The Material Decision You Didn't Know You Already Made
For decades, materials didn't sell products.
They sat in the background.
Chosen by engineers.
Managed by procurement.
Invisible to demand.
That's no longer true.
The Question That Changed Everything
Across industries, a new question is being asked.
Quietly.

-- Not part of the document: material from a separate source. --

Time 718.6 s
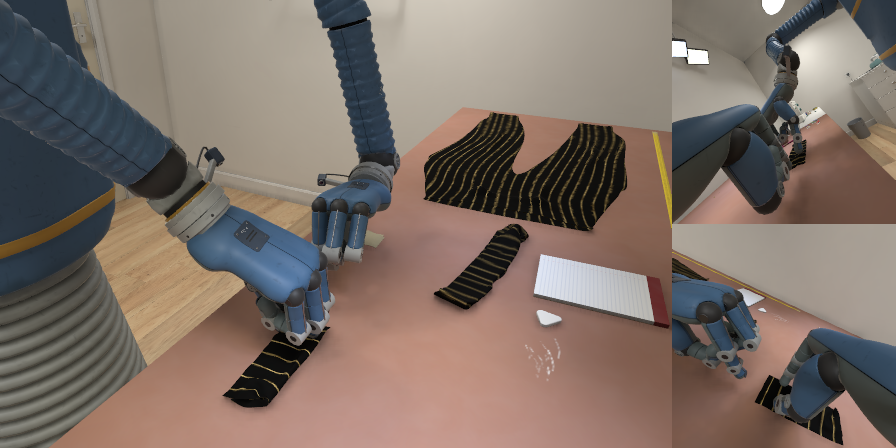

Consistently.
"What is this made of — and what happens to it after I use it?"
When that question can't be answered clearly…
The product doesn't lose.
It disappears.
This Isn't Messaging
It's behavior.
Consumers are filtering.
Procurement is probing.
Capital is adjusting.
Sustainability didn't become important.
It became assumed.
The System Behind the Product
Most modern products rely on polymers.
And the system behind them is remarkably efficient — at one thing:
→ making material
It is far less effective at:
- getting it back
- keeping it in circulation
- or resolving it once it escapes
The OECD continues to report rising production and waste:
https://www.oecd.org/en/publications/global-plastics-outlook_de747aef-en.html
McKinsey puts it plainly:
Polymer complexity makes system-wide solutions difficult.

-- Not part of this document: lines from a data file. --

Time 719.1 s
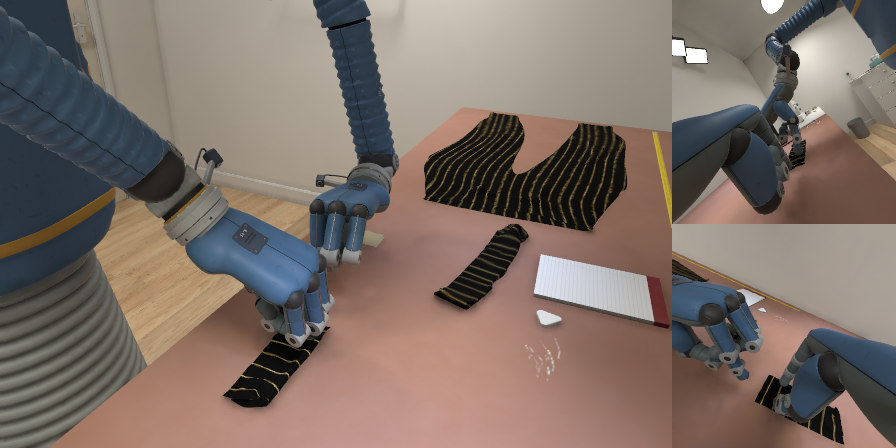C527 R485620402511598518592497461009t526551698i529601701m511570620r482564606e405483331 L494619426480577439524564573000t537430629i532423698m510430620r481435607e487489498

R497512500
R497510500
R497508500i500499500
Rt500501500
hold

https://www.mckinsey.com/industries/metals-and-mining/our-insights/aligning-the-value-chain-to-decarbonize-plastics
The Assumption That Failed
For years, the belief was simple:
Recycling would close the loop.
It didn't.
Not because it doesn't work —
but because it doesn't work everywhere.
And what happens outside the system…
is what defines it.
What Happens Outside the System
Most materials are designed to degrade.
They break down.
They fragment.
They disperse.
But they don't resolve.
They become smaller versions of themselves —
often microscopic.
Microplastics are not an accident.
They are the result of a system that never defined an end.
A Different Question Is Emerging
Some are now asking a different question:
Not how materials break down.
But:
"What are they designed to become?"
Designed Regeneration
This is where the shift begins.
Materials engineered with a defined biological outcome.
Not fragments.
Not residue.
But conversion into biomass under controlled conditions.
This is bioconversion.
It doesn't manage waste.
It defines it.
Where Innovation Is Actually Going
Four paths are now visible:
Recycled polymers
Useful. Necessary. Limited.
Bio-based polymers
Renewable. Infrastructure-dependent.
https://en.wikipedia.org/wiki/Bioplastic
Advanced recycling
Technically viable. Still scaling.
System-designed polymers
Built for a defined outcome from the start.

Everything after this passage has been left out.